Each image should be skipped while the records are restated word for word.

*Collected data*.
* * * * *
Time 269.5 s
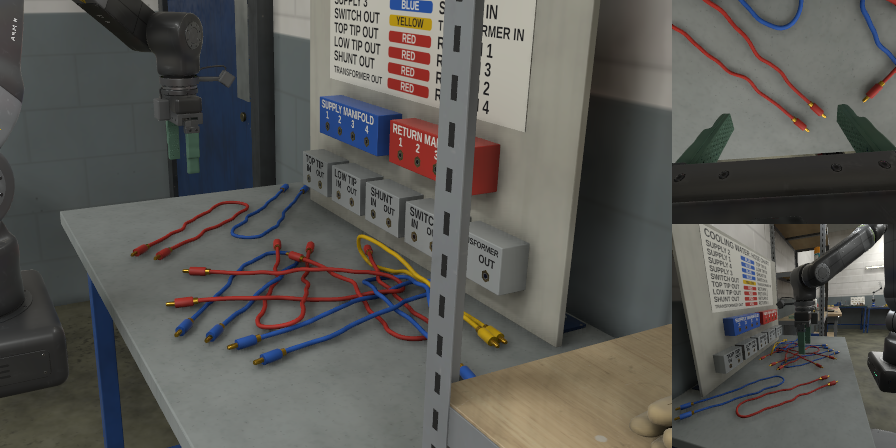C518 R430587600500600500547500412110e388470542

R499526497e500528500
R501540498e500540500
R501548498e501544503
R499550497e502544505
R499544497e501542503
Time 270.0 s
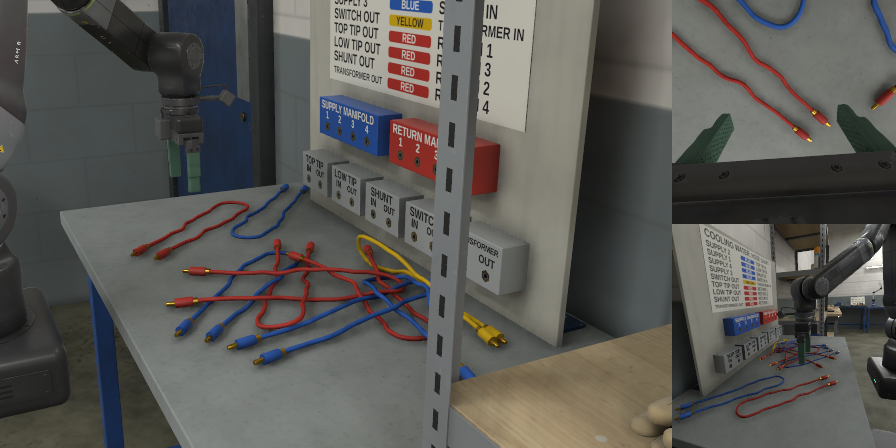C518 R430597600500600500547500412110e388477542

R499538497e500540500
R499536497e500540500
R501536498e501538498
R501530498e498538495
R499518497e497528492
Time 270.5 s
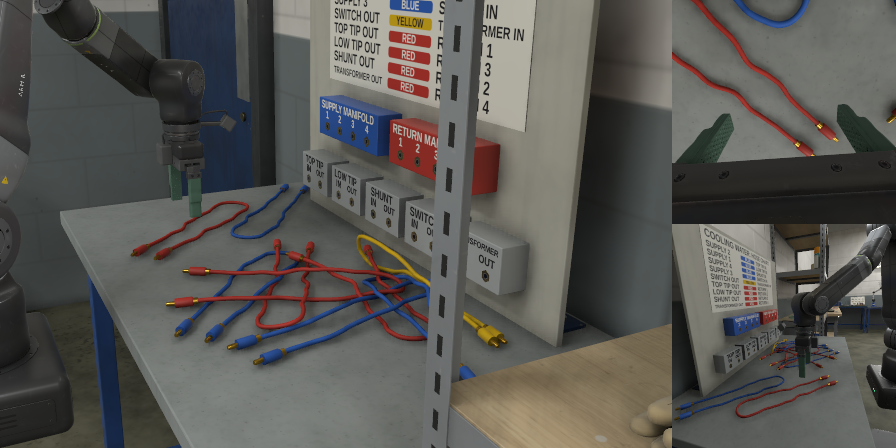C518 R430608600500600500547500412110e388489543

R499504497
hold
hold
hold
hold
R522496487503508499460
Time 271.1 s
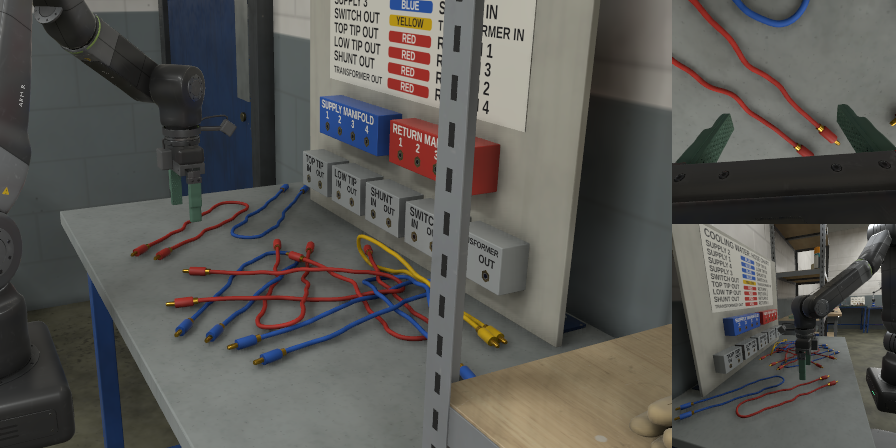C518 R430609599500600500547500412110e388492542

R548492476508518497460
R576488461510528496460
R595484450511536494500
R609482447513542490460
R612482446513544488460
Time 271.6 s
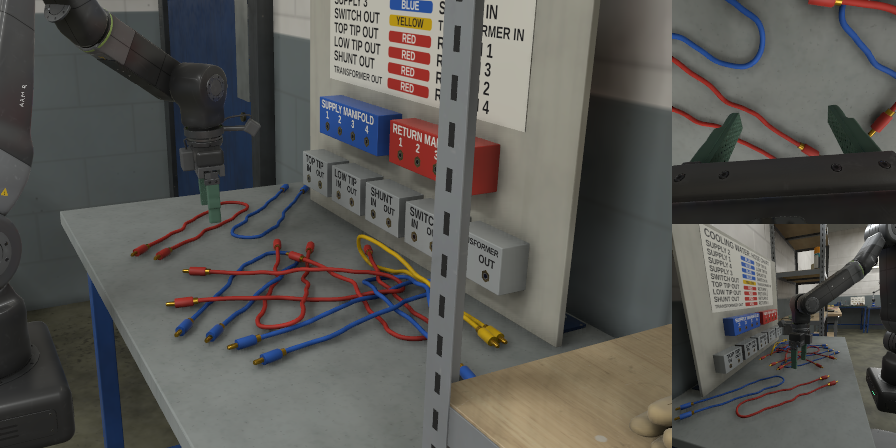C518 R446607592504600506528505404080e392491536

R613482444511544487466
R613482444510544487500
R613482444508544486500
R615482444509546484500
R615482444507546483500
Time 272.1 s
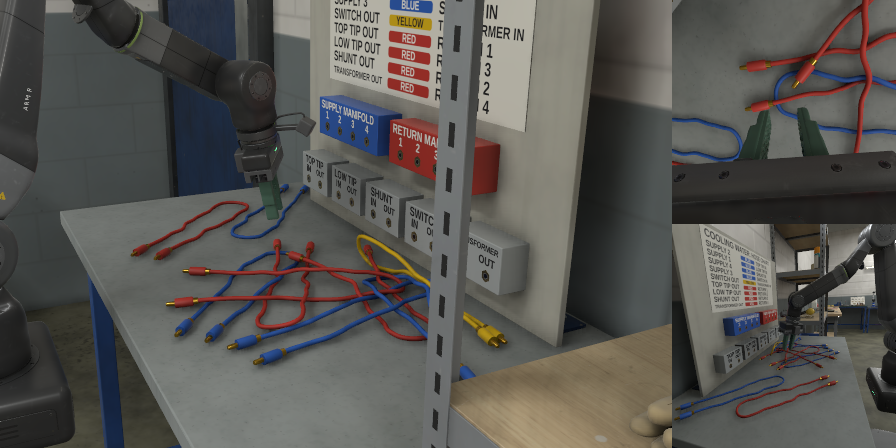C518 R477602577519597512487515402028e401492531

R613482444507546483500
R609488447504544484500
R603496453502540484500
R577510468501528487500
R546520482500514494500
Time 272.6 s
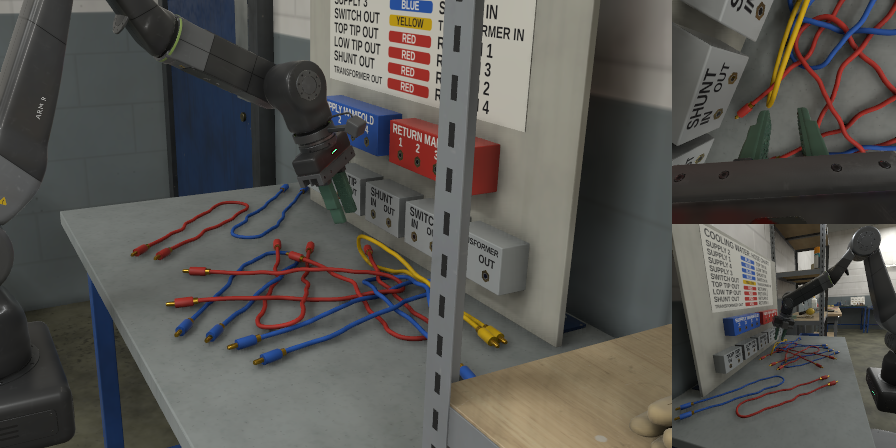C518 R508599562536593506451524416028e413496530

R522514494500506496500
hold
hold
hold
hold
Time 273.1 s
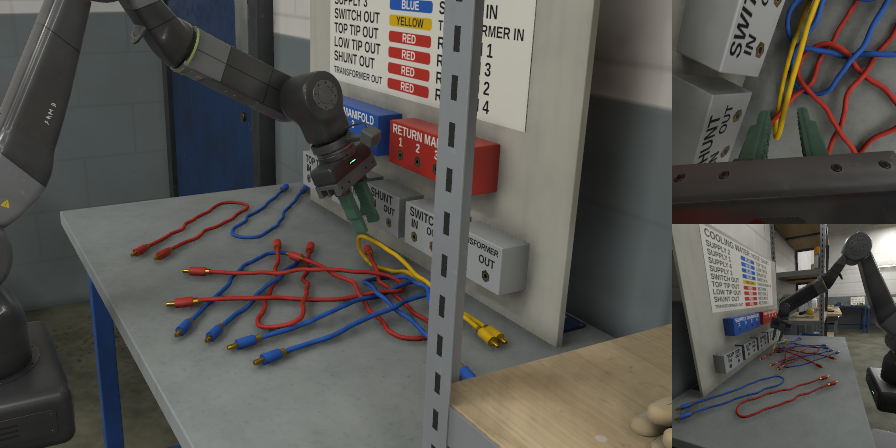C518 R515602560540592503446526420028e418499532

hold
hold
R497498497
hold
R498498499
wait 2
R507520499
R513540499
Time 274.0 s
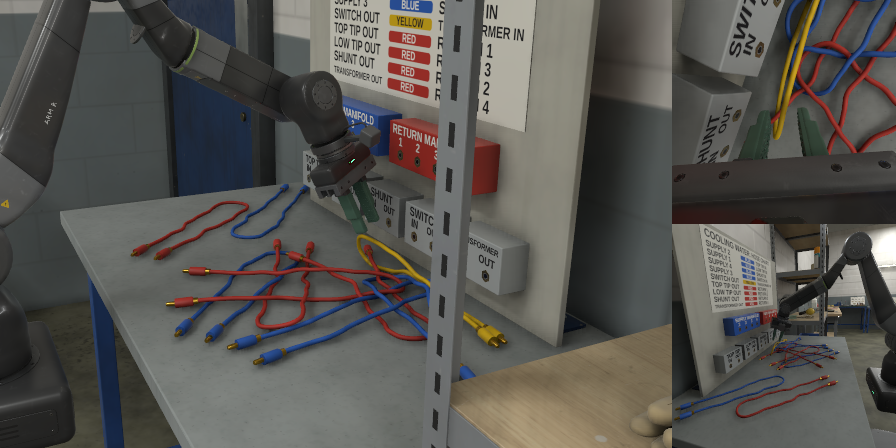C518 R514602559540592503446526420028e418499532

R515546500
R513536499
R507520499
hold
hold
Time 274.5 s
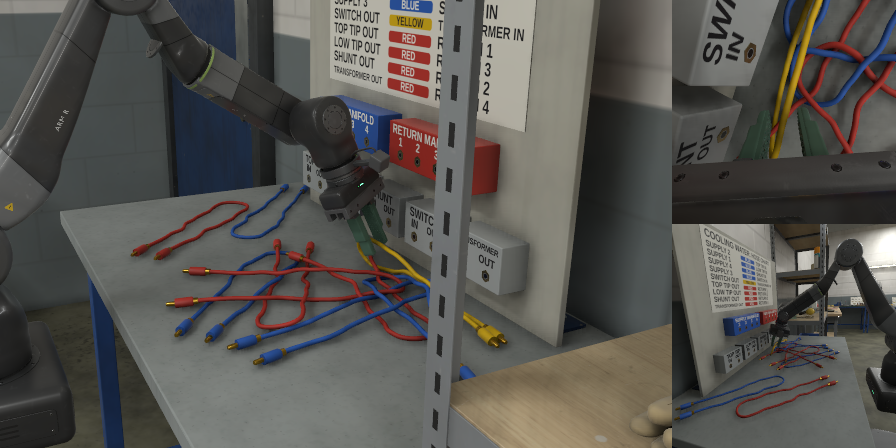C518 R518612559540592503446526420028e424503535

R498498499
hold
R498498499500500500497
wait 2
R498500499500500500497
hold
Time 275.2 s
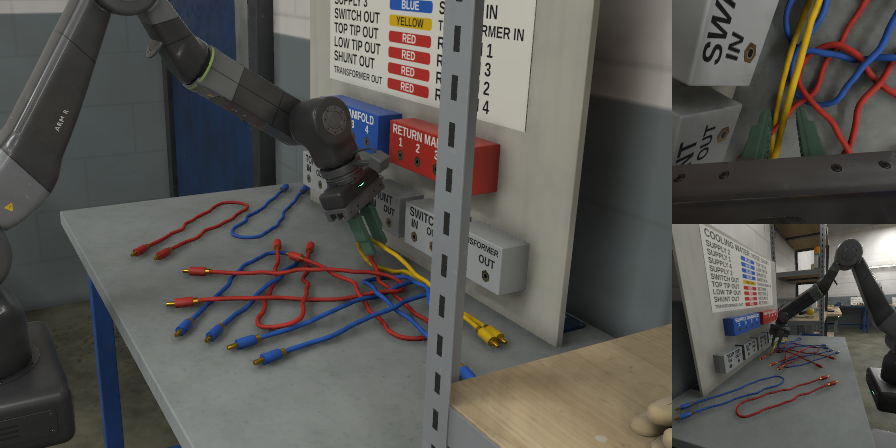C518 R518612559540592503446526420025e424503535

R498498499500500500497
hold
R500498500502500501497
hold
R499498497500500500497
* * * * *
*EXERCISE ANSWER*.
Time 269.5 s
C518 R430587600500600500547500412110e388470542

R499526497e500528500
R501540498e500540500
R501548498e501544503
R499550497e502544505
R499544497e501542503
Time 270.0 s
C518 R430597600500600500547500412110e388477542

R499538497e500540500
R499536497e500540500
R501536498e501538498
R501530498e498538495
R499518497e497528492
Time 270.5 s
C518 R430608600500600500547500412110e388489543

R499504497
hold
hold
hold
hold
R522496487503508499460
Time 271.1 s
C518 R430609599500600500547500412110e388492542

R548492476508518497460
R576488461510528496460
R595484450511536494500
R609482447513542490460
R612482446513544488460
Time 271.6 s
C518 R446607592504600506528505404080e392491536

R613482444511544487466
R613482444510544487500
R613482444508544486500
R615482444509546484500
R615482444507546483500
Time 272.1 s
C518 R477602577519597512487515402028e401492531

R613482444507546483500
R609488447504544484500
R603496453502540484500
R577510468501528487500
R546520482500514494500
Time 272.6 s
C518 R508599562536593506451524416028e413496530

R522514494500506496500
hold
hold
hold
hold
Time 273.1 s
C518 R515602560540592503446526420028e418499532

hold
hold
R497498497
hold
R498498499
wait 2
R507520499
R513540499
Time 274.0 s
C518 R514602559540592503446526420028e418499532

R515546500
R513536499
R507520499
hold
hold
Time 274.5 s
C518 R518612559540592503446526420028e424503535

R498498499
hold
R498498499500500500497
wait 2
R498500499500500500497
hold
Time 275.2 s
C518 R518612559540592503446526420025e424503535

R498498499500500500497
hold
R500498500502500501497
hold
R499498497500500500497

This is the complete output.